Foreign media reports that AI's proxy payment system is moving from the demonstration phase into real business scenarios. The focus is not on allowing the software to freely use funds, but rather on enabling users or enterprises to set clear permissions first, after which the proxy will complete the payments within defined limits.
Grant permissions first before execution.
This type of model relies on "delegated authorization." Users do not hand over full control of their bank cards or accounts directly to AI agents; instead, they set limits on expenditures, eligible merchants, permitted categories of consumption, as well as time and geographical restrictions first.
For example, a user can request an agent to book a direct flight to Paris for next month, with a budget limit of no more than $600. The agent then searches for options, filters the results, and completes the payment automatically when a suitable one is found.

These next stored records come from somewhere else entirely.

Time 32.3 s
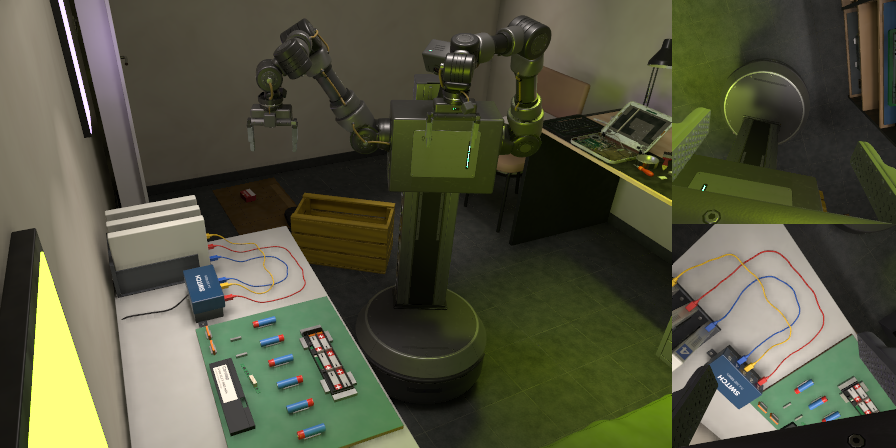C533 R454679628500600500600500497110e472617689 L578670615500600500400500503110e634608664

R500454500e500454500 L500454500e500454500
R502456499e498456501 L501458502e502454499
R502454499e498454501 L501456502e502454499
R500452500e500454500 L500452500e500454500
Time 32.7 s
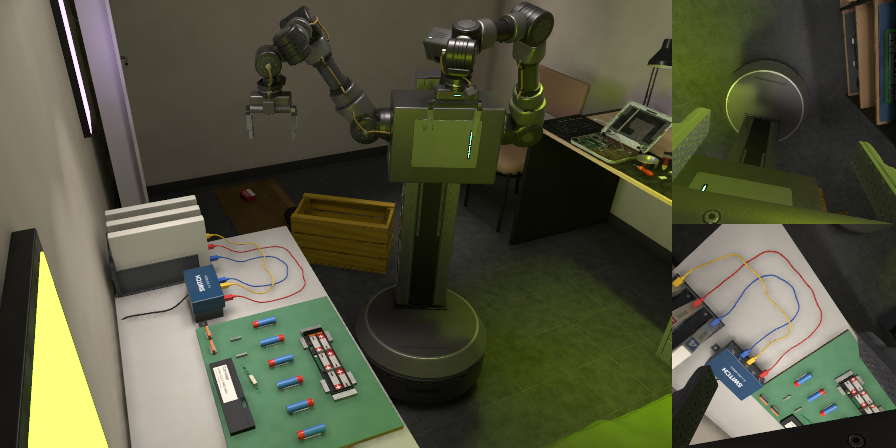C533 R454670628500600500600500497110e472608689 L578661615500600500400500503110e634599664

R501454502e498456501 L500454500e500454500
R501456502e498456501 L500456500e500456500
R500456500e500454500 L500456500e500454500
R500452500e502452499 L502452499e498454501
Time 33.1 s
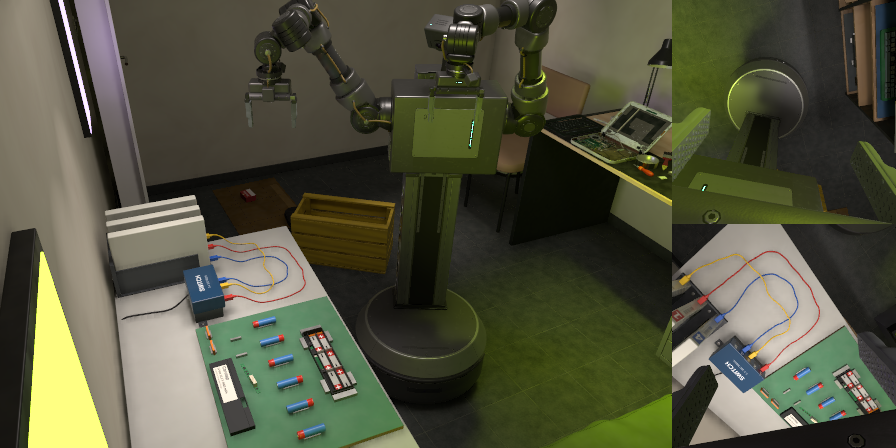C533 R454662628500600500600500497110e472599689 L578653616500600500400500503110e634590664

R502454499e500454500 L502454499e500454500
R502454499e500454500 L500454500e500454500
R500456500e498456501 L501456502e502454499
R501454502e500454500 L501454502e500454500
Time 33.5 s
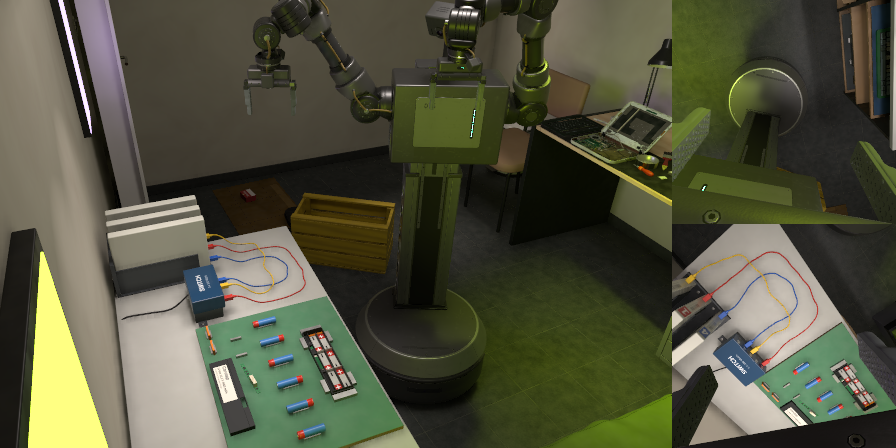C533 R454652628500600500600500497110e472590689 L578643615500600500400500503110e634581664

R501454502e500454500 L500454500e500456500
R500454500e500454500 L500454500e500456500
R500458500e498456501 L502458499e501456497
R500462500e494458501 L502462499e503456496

Visa indicates that its systems for proxy businesses can set expenditure limits and additional approval thresholds, while also identifying proxy identities and monitoring fraudulent transactions. MasterCard's Verifiable Intent adopts a similar approach, which is to record what operations the user has authorized and under what conditions the authorization takes effect.
Bank cards and stablecoins go hand in hand
The article argues that AI agents will not rely solely on a single payment channel. Whether to use bank cards, bank accounts, or stablecoins will depend on the type of merchant and the amount of the transaction.
Visa is extending the bank card system to machine payments through the open standard Machine Payments Protocol, which is driven by Stripe and Tempo. According to this design, agents can receive payment requests, complete authorization in a programmed manner, and settle transactions through bank cards, stablecoins, or other supported methods. MasterCard's Agent Pay for Machines also supports settlement via bank cards, accounts, and stablecoins.
This difference is particularly evident in different payment scenarios. Hotel bookings for a few hundred dollars are suitable for the bank card network, but if an agent only needs to pay $0.002 for a single API request, the cost structure of traditional card payments is no longer appropriate. Based on this, the article argues that stablecoins and on-chain payment protocols are more suitable for handling high-frequency, small-amount machine transactions.
Micro-payment and Liability Allocation
The AI proxy will continuously call API, cloud computing power, database, and model inference services. Rather than subscribing to each service individually, the proxy is more likely to pay per use, initiating payments only when resources are truly needed.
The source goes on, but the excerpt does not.